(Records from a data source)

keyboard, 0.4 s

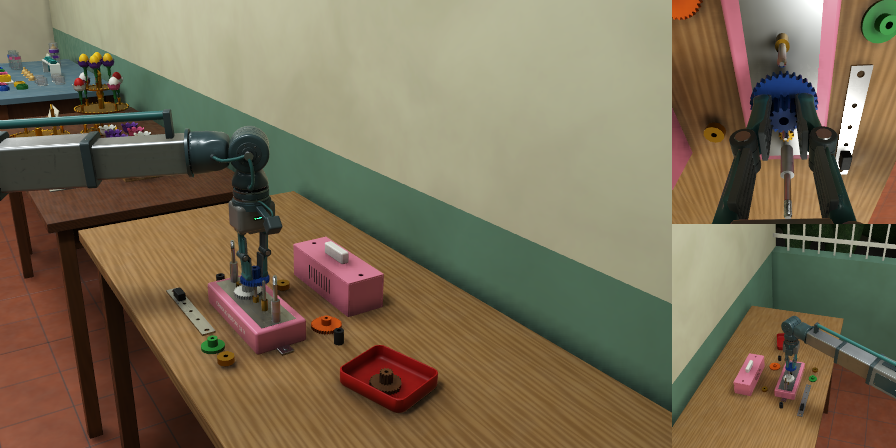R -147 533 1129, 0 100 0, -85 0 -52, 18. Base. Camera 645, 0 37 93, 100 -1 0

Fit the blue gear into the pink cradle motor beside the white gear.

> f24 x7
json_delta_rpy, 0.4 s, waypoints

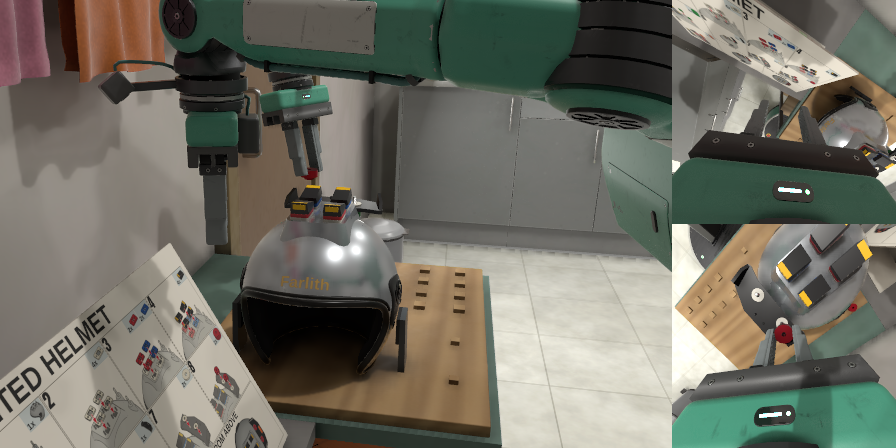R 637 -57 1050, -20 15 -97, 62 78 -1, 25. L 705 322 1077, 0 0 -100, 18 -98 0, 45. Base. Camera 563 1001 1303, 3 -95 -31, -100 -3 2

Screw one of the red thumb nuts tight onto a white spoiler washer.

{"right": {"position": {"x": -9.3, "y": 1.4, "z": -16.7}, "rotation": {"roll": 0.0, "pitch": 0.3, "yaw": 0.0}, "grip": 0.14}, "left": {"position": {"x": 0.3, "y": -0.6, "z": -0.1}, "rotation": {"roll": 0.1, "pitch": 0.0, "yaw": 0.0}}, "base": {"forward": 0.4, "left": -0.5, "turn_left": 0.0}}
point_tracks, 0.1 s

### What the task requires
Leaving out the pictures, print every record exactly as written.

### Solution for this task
keyboard, 0.4 s

R -147 533 1129, 0 100 0, -85 0 -52, 18. Base. Camera 645, 0 37 93, 100 -1 0

Fit the blue gear into the pink cradle motor beside the white gear.

> f24 x7
json_delta_rpy, 0.4 s, waypoints

R 637 -57 1050, -20 15 -97, 62 78 -1, 25. L 705 322 1077, 0 0 -100, 18 -98 0, 45. Base. Camera 563 1001 1303, 3 -95 -31, -100 -3 2

Screw one of the red thumb nuts tight onto a white spoiler washer.

{"right": {"position": {"x": -9.3, "y": 1.4, "z": -16.7}, "rotation": {"roll": 0.0, "pitch": 0.3, "yaw": 0.0}, "grip": 0.14}, "left": {"position": {"x": 0.3, "y": -0.6, "z": -0.1}, "rotation": {"roll": 0.1, "pitch": 0.0, "yaw": 0.0}}, "base": {"forward": 0.4, "left": -0.5, "turn_left": 0.0}}
point_tracks, 0.1 s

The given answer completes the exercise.